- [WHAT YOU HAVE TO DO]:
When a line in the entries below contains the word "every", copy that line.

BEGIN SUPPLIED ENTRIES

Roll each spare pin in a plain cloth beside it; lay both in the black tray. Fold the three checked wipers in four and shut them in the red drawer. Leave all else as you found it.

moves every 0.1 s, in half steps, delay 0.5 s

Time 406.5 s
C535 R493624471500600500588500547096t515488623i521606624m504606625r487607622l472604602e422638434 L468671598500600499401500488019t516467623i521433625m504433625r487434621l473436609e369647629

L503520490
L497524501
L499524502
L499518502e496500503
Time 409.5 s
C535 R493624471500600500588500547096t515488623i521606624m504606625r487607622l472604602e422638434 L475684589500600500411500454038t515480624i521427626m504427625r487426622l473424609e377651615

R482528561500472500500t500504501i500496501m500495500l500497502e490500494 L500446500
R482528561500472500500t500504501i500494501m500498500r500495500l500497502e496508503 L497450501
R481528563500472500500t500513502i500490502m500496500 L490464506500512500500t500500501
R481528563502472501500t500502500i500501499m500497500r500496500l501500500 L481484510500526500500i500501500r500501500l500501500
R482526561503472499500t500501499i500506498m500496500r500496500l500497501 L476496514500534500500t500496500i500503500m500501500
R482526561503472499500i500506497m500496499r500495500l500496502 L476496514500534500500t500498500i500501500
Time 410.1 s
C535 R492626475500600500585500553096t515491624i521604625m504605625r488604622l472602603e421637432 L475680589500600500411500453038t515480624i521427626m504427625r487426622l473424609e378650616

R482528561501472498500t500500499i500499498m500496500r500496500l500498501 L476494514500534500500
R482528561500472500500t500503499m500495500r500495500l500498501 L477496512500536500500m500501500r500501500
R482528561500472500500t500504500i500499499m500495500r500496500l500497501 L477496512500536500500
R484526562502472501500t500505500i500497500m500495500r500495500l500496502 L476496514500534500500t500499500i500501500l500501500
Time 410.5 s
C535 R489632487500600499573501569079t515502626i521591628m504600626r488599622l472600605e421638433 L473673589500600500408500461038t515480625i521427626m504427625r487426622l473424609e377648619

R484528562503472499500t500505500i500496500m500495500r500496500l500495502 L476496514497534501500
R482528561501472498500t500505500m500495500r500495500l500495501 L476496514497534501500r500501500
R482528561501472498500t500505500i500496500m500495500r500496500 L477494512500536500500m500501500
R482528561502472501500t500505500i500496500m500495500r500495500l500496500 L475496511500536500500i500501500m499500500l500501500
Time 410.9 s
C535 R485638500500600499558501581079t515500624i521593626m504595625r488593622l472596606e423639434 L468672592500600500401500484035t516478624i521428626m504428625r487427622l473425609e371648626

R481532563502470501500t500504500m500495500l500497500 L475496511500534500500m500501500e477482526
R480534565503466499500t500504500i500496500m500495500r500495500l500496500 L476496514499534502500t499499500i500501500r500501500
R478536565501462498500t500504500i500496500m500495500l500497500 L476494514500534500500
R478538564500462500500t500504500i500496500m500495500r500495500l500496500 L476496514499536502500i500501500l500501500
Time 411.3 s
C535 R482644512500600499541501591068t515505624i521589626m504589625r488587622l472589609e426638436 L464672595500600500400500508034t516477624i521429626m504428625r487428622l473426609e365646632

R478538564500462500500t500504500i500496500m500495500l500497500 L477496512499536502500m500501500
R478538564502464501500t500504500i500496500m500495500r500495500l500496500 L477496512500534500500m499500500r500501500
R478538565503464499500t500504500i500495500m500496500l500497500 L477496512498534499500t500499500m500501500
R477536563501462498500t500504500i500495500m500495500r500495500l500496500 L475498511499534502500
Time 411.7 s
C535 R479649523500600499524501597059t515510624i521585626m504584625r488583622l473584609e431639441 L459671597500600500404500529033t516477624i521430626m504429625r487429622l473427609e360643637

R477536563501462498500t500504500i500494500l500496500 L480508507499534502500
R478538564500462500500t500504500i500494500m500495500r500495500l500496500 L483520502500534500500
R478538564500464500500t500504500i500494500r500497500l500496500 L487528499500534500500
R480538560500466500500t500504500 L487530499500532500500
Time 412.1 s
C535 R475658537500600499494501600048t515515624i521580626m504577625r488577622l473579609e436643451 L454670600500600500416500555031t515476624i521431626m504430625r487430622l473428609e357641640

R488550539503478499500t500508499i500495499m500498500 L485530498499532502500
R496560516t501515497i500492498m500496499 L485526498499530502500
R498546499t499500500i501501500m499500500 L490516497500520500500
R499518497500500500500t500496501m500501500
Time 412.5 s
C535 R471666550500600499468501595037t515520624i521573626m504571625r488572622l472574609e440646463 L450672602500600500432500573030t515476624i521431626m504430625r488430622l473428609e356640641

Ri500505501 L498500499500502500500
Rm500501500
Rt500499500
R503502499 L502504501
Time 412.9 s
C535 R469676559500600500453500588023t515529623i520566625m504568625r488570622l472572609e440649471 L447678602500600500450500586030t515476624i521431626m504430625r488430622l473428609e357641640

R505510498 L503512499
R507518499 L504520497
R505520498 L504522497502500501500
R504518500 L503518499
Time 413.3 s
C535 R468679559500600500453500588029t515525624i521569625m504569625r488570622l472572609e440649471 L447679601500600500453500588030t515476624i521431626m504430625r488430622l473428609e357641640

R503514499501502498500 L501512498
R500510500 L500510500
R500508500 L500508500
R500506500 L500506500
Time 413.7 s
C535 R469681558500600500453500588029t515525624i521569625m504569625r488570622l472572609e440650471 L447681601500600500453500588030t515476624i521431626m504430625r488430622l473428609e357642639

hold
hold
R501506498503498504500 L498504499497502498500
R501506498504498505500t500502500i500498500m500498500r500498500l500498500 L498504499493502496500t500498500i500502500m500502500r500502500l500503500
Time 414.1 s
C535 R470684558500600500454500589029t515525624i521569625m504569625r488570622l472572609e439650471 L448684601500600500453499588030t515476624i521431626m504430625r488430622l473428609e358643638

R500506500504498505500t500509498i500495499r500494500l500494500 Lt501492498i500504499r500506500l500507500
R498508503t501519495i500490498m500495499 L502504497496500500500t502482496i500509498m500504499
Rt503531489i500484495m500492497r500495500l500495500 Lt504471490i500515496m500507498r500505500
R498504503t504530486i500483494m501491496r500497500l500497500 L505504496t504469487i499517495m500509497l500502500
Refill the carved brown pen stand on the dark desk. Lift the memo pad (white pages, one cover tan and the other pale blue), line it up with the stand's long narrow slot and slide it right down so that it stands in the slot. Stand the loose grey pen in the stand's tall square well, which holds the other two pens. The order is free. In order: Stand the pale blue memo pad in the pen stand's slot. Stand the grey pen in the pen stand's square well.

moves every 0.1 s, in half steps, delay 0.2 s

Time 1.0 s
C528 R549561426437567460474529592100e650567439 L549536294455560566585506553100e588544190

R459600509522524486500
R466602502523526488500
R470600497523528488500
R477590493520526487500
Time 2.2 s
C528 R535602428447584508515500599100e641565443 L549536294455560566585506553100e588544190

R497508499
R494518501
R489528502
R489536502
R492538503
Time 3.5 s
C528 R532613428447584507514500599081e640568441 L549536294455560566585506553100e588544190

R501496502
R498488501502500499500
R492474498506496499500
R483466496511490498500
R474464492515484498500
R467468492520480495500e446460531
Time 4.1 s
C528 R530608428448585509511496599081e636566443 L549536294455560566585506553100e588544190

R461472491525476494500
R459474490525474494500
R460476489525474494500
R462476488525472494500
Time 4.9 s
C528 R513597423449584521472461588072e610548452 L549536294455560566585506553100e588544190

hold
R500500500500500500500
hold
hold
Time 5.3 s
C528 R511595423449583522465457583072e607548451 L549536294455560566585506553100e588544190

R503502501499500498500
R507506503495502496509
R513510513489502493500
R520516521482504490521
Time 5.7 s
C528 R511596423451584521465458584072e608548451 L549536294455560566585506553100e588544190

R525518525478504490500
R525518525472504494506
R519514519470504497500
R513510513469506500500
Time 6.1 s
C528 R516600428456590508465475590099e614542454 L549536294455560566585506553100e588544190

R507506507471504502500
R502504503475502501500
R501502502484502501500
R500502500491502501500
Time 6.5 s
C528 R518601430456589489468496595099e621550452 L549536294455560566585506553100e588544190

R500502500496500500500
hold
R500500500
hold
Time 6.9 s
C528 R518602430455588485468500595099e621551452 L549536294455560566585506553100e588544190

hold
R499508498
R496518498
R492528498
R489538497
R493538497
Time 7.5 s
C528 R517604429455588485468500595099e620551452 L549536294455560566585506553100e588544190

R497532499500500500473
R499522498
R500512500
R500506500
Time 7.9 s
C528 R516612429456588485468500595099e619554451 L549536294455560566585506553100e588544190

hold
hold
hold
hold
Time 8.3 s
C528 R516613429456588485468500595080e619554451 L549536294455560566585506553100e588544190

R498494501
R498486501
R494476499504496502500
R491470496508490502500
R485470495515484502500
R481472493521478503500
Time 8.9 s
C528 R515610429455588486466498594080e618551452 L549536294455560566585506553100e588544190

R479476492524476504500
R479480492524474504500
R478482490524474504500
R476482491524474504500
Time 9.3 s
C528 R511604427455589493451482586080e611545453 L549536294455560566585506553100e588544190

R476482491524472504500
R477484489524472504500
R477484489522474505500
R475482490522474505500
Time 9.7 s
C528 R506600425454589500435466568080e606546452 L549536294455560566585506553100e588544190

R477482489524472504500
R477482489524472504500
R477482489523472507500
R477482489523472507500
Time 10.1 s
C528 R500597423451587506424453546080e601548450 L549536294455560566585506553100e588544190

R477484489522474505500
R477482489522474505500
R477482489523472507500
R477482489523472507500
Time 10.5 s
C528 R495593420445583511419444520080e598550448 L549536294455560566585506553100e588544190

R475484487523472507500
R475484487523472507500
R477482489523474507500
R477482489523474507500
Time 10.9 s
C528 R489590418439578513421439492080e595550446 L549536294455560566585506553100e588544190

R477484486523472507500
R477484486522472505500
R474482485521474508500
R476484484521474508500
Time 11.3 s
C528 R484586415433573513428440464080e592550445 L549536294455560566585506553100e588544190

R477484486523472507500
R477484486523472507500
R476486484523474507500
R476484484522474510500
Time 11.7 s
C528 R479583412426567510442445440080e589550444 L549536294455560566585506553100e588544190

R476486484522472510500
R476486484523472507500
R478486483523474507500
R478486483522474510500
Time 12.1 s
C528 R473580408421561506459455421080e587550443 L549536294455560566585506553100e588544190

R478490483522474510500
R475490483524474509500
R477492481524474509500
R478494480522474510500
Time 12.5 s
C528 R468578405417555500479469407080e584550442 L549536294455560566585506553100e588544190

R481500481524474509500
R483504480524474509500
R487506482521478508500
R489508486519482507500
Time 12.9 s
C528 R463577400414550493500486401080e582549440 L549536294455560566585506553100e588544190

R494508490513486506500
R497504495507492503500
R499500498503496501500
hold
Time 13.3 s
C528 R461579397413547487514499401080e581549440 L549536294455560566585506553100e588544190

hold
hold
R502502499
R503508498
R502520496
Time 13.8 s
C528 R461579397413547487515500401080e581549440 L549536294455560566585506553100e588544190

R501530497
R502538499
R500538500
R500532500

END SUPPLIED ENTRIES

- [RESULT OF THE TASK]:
moves every 0.1 s, in half steps, delay 0.5 s
moves every 0.1 s, in half steps, delay 0.2 s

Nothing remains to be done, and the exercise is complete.